Spherical Trigonometry.

SECTION II.

ON THE SOLUTION OF RIGHT-ANGLED AND QUADRANTAL

SPHERICAL TRIANGLES.

DEFINITION.

(252.) The three sides, and the three angles, are called the Parts of a Spherical Triangle.

(253.) Der. Any three of the six parts of a proposed spherical triangle being given, the finding of the remaining three, or of their trigonometrical functions, is called the Solution of that triangle: and when, by the help of Spherical Trigonometry, the three parts, or their functions, which were, at the first, unknown, have been found, the triangle is said to be solved.

(254.) Cor. 1. A spherical triangle, having all its angles right angles, and consequently, (Art. 122.) all its

sides quadrants, is solved without the help of trigonometry:

(255.) Cor. 2. If two of the angles of a spherical triangle be right angles, or two of its sides quadrants, then, of the remaining side and angle, if the one be given, the other (Art. 121. and 54.) is known; and the triangle is, in that case, also, solved, without the help of trigonometry.

PROP. I.

(256.) Problem.
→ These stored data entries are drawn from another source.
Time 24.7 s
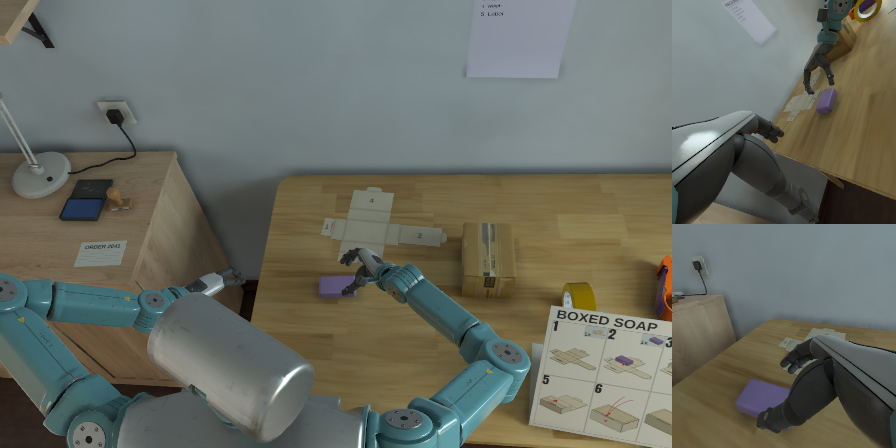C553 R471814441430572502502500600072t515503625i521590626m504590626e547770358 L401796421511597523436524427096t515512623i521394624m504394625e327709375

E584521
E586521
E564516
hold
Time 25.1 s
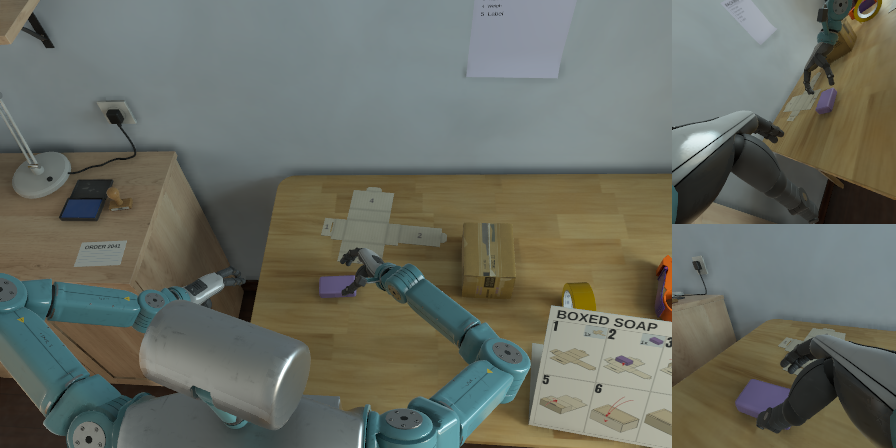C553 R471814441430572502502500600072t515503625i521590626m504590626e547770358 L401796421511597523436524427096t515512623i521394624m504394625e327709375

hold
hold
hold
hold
Two parts, besides the right angle, being given, of a spherical triangle, which has only one of its angles a right angle, to solve the triangle.

Let A denote the right angle, and S the hypotenuse; A', A" the two oblique angles ; and S', S" the two sides respectively opposite to them.

CASE 1. Let the hypotenuse, S, and either of the other sides, S'or S", be given.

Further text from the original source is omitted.